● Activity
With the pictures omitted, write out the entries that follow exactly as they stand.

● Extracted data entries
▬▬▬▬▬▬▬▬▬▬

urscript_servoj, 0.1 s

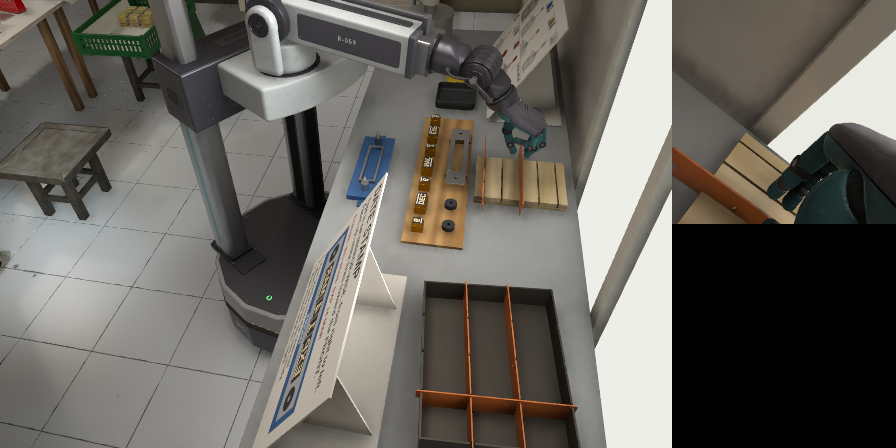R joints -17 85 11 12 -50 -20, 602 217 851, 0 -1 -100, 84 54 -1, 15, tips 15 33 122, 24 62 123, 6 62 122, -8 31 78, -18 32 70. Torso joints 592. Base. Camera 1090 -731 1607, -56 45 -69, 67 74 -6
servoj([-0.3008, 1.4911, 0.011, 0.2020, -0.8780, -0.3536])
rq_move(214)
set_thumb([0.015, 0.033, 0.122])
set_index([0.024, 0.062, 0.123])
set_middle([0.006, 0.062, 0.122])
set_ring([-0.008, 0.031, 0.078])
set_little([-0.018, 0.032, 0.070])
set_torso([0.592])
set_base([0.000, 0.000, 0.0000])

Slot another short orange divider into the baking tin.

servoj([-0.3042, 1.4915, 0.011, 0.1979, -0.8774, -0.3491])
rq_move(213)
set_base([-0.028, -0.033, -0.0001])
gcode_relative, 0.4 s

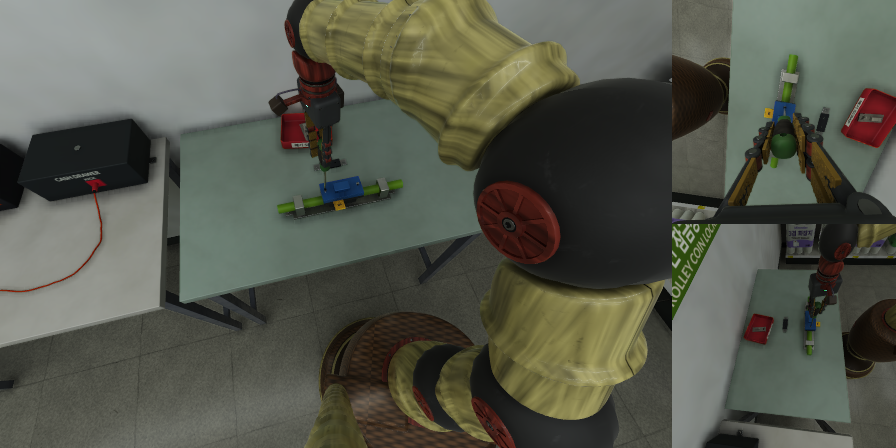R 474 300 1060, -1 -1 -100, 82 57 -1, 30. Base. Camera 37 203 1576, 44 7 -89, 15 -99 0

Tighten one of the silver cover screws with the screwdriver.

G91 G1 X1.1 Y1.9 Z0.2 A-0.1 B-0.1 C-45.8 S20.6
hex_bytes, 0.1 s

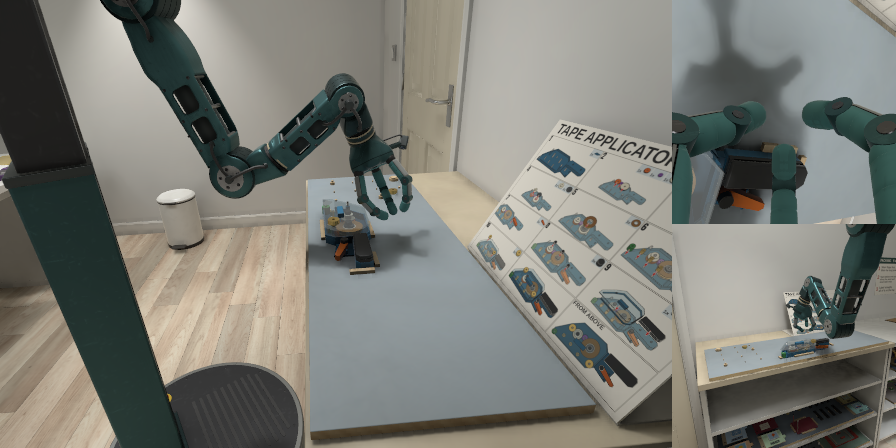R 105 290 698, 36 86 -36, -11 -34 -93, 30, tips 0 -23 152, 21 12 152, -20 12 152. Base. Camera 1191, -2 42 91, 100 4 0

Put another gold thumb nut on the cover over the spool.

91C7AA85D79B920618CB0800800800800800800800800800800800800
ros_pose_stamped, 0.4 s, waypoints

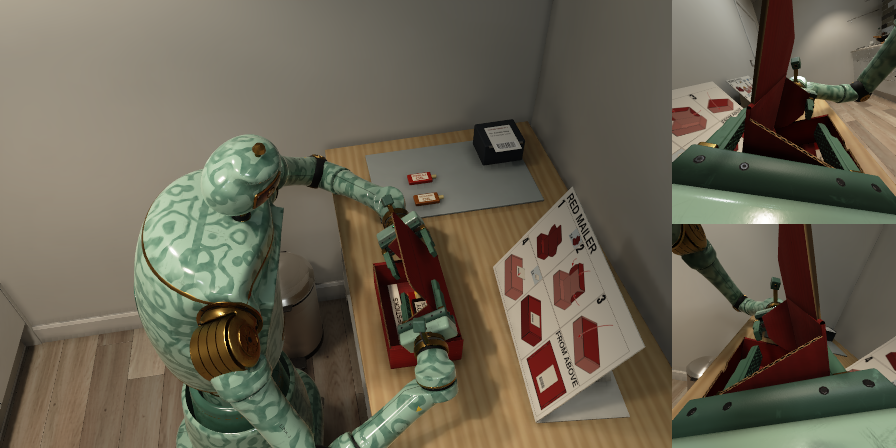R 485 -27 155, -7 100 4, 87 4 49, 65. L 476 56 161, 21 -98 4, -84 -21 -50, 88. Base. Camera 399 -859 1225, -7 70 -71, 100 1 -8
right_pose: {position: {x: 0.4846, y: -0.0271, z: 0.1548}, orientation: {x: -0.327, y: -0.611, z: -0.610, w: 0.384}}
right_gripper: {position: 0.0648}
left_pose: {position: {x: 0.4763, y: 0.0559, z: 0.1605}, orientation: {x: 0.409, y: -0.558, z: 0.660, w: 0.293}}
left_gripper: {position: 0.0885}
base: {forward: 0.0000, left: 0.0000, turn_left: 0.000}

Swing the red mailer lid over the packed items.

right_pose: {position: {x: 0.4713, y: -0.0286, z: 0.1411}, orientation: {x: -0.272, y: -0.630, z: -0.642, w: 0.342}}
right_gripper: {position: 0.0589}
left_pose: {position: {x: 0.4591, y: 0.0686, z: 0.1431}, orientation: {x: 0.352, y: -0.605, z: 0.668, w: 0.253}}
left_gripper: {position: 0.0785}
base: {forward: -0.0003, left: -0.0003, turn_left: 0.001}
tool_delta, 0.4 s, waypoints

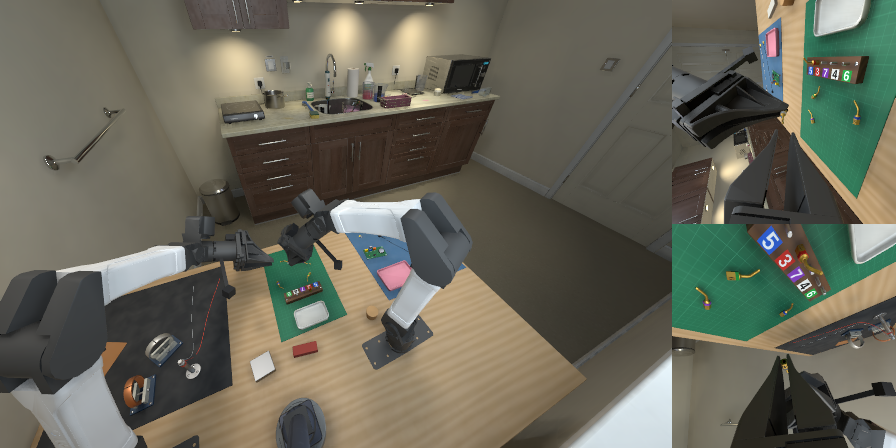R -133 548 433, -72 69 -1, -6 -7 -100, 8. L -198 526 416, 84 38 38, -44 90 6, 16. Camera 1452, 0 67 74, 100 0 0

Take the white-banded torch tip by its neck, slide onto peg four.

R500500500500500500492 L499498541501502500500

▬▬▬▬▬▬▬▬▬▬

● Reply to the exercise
urscript_servoj, 0.1 s

R joints -17 85 11 12 -50 -20, 602 217 851, 0 -1 -100, 84 54 -1, 15, tips 15 33 122, 24 62 123, 6 62 122, -8 31 78, -18 32 70. Torso joints 592. Base. Camera 1090 -731 1607, -56 45 -69, 67 74 -6
servoj([-0.3008, 1.4911, 0.011, 0.2020, -0.8780, -0.3536])
rq_move(214)
set_thumb([0.015, 0.033, 0.122])
set_index([0.024, 0.062, 0.123])
set_middle([0.006, 0.062, 0.122])
set_ring([-0.008, 0.031, 0.078])
set_little([-0.018, 0.032, 0.070])
set_torso([0.592])
set_base([0.000, 0.000, 0.0000])

Slot another short orange divider into the baking tin.

servoj([-0.3042, 1.4915, 0.011, 0.1979, -0.8774, -0.3491])
rq_move(213)
set_base([-0.028, -0.033, -0.0001])
gcode_relative, 0.4 s

R 474 300 1060, -1 -1 -100, 82 57 -1, 30. Base. Camera 37 203 1576, 44 7 -89, 15 -99 0

Tighten one of the silver cover screws with the screwdriver.

G91 G1 X1.1 Y1.9 Z0.2 A-0.1 B-0.1 C-45.8 S20.6
hex_bytes, 0.1 s

R 105 290 698, 36 86 -36, -11 -34 -93, 30, tips 0 -23 152, 21 12 152, -20 12 152. Base. Camera 1191, -2 42 91, 100 4 0

Put another gold thumb nut on the cover over the spool.

91C7AA85D79B920618CB0800800800800800800800800800800800800
ros_pose_stamped, 0.4 s, waypoints

R 485 -27 155, -7 100 4, 87 4 49, 65. L 476 56 161, 21 -98 4, -84 -21 -50, 88. Base. Camera 399 -859 1225, -7 70 -71, 100 1 -8
right_pose: {position: {x: 0.4846, y: -0.0271, z: 0.1548}, orientation: {x: -0.327, y: -0.611, z: -0.610, w: 0.384}}
right_gripper: {position: 0.0648}
left_pose: {position: {x: 0.4763, y: 0.0559, z: 0.1605}, orientation: {x: 0.409, y: -0.558, z: 0.660, w: 0.293}}
left_gripper: {position: 0.0885}
base: {forward: 0.0000, left: 0.0000, turn_left: 0.000}

Swing the red mailer lid over the packed items.

right_pose: {position: {x: 0.4713, y: -0.0286, z: 0.1411}, orientation: {x: -0.272, y: -0.630, z: -0.642, w: 0.342}}
right_gripper: {position: 0.0589}
left_pose: {position: {x: 0.4591, y: 0.0686, z: 0.1431}, orientation: {x: 0.352, y: -0.605, z: 0.668, w: 0.253}}
left_gripper: {position: 0.0785}
base: {forward: -0.0003, left: -0.0003, turn_left: 0.001}
tool_delta, 0.4 s, waypoints

R -133 548 433, -72 69 -1, -6 -7 -100, 8. L -198 526 416, 84 38 38, -44 90 6, 16. Camera 1452, 0 67 74, 100 0 0

Take the white-banded torch tip by its neck, slide onto peg four.

R500500500500500500492 L499498541501502500500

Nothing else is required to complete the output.